Frankly, I'm quite comfortable with my alone times 🙂 😢
PS: I don't like people that are too nice - makes me very uncomfortable... like they're trying to sell something about themselves - just can't put my head around it - usually turns out to be true from my experience
enjoying alone times or extreme independence makes it hard to see yourself in a partnership... and unrestricted partnership is the greatest test for aries natives... so to original question, getting out of the cycle is letting your guard down... can you do this?

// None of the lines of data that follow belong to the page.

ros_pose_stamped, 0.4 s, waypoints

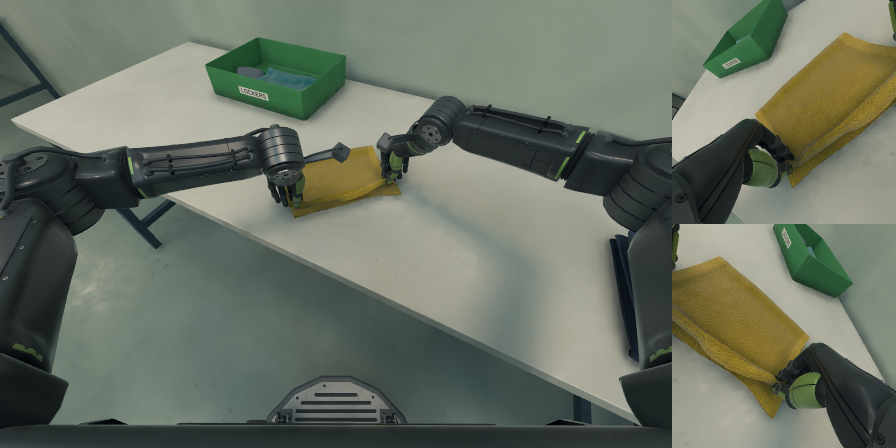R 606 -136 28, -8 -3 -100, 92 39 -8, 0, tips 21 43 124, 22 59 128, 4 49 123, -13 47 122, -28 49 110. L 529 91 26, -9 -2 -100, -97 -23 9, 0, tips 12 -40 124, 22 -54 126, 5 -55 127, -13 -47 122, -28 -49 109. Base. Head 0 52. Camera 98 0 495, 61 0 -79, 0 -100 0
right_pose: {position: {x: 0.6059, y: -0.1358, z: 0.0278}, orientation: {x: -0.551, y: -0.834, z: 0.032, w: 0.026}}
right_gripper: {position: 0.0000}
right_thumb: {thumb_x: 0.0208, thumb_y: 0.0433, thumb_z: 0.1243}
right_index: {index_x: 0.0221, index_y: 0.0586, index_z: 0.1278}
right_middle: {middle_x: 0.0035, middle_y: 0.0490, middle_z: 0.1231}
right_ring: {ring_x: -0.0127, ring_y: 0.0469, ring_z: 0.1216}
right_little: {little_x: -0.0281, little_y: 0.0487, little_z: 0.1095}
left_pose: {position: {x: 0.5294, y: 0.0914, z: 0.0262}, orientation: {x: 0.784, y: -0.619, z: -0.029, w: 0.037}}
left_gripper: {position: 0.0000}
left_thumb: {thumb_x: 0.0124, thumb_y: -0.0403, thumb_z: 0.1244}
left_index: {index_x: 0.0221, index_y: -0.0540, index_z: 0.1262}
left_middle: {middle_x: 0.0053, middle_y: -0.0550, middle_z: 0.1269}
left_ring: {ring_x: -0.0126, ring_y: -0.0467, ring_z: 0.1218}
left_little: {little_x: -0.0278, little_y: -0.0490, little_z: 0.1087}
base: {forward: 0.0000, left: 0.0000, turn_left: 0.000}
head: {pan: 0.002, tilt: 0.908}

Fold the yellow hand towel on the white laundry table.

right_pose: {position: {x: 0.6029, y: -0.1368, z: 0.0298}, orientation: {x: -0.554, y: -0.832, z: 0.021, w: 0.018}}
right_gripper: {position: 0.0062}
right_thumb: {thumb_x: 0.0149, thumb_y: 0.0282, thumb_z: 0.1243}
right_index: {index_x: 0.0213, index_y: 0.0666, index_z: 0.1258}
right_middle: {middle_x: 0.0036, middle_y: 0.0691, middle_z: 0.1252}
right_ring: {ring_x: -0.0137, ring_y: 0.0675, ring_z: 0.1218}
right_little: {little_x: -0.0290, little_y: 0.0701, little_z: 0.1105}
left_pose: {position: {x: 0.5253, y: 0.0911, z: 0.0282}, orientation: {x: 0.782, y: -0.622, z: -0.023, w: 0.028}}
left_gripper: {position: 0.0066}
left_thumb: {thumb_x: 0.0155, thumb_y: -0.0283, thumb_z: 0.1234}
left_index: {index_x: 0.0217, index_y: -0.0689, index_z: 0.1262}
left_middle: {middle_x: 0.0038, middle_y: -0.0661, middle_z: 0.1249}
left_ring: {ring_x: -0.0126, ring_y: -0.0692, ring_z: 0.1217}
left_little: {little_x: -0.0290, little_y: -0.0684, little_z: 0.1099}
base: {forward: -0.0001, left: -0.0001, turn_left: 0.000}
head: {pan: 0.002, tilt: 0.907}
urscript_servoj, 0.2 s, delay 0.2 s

I dont know how many times this has happened to me. I was actually dating a Sag, who is now my best friend. We had an off and on relationship, but although I knew he would make me happy and do anything for me, I felt unsatisfied, clustered, and confused most of the time. The more we were together the more I saw things I didn't like, and because I didnt talk about them, it just got worse. I would have to say it wasn't until we were friends that we actually spoke about things that happened in our relationship, things I didn't like. Truth is it is very hard for me to come out and deal with my emotions, I am just as scared as anyone else, but instead of showing it, i hide and run away. When I finally felt like I could come out of my shell emotionally, he did or said something that would make me run back inside. Its our fear that holds up back. But although I love him to death!!, he's just not the one for me and i would be settling by being with him, and i couldn't do that to him. No I have a wonderful Aquarius boyfriend that completely understands me, even when no words are spoken. We see the world differently but some how or another complete each other. He knows what to say to reassure me at those times when I just don't know, and strong enough to give me my space to figure things out, or just to breathe!!!!.... Measure things up, what exactly don't you like, what bugs you, and don't be afraid to tell him. If he is the one, then give him and yourself a chance. You'll never know unless you try. But don't just settle because he's a great guy. I've always dated wonderful men, the "great guy", but although they were great guy's they weren't the "right guy". (at least not for me). Sometimes I have moments when I'm aggregated and just want to fly away, but I tell my guy to not let me.. all he tells me is that "he isn't going anywhere, and he'll never let me go"... (and it calms me down, and instead of wanting to run away, i want to run towards him)
Because Aries tend to jump into relationships. If you take longer to really get to know the other person on a friendship level first then you discover incompatabilities way ahead of time before anyone (hopefully) gets hurt.
Waiting also leaves you more time to think & dream about the person and the possibilities so it is much more fulfilling when you finally get together.
My question is... is this normal behaviour for Aries women?? Is this something I should 'wait out' or approach with him? How would a Sagittarius male act towards me if I ask for a few days to myself? Any advice is greatly appreciated!!!!!!!!!